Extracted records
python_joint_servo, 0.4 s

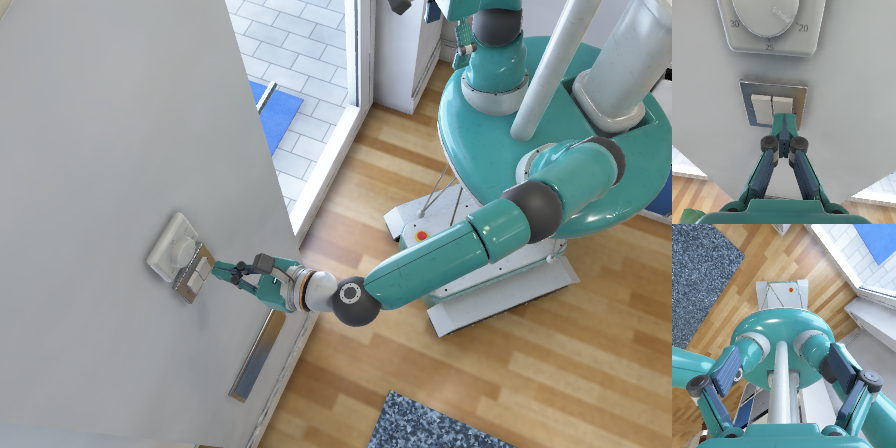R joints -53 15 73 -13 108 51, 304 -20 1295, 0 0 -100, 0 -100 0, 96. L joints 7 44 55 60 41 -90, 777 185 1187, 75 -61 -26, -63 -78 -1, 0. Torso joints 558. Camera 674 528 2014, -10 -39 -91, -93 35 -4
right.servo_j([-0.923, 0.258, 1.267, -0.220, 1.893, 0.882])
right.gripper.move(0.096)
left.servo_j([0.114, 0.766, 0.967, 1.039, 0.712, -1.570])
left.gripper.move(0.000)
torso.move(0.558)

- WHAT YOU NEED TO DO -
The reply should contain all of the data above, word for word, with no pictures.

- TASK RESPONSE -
python_joint_servo, 0.4 s

R joints -53 15 73 -13 108 51, 304 -20 1295, 0 0 -100, 0 -100 0, 96. L joints 7 44 55 60 41 -90, 777 185 1187, 75 -61 -26, -63 -78 -1, 0. Torso joints 558. Camera 674 528 2014, -10 -39 -91, -93 35 -4
right.servo_j([-0.923, 0.258, 1.267, -0.220, 1.893, 0.882])
right.gripper.move(0.096)
left.servo_j([0.114, 0.766, 0.967, 1.039, 0.712, -1.570])
left.gripper.move(0.000)
torso.move(0.558)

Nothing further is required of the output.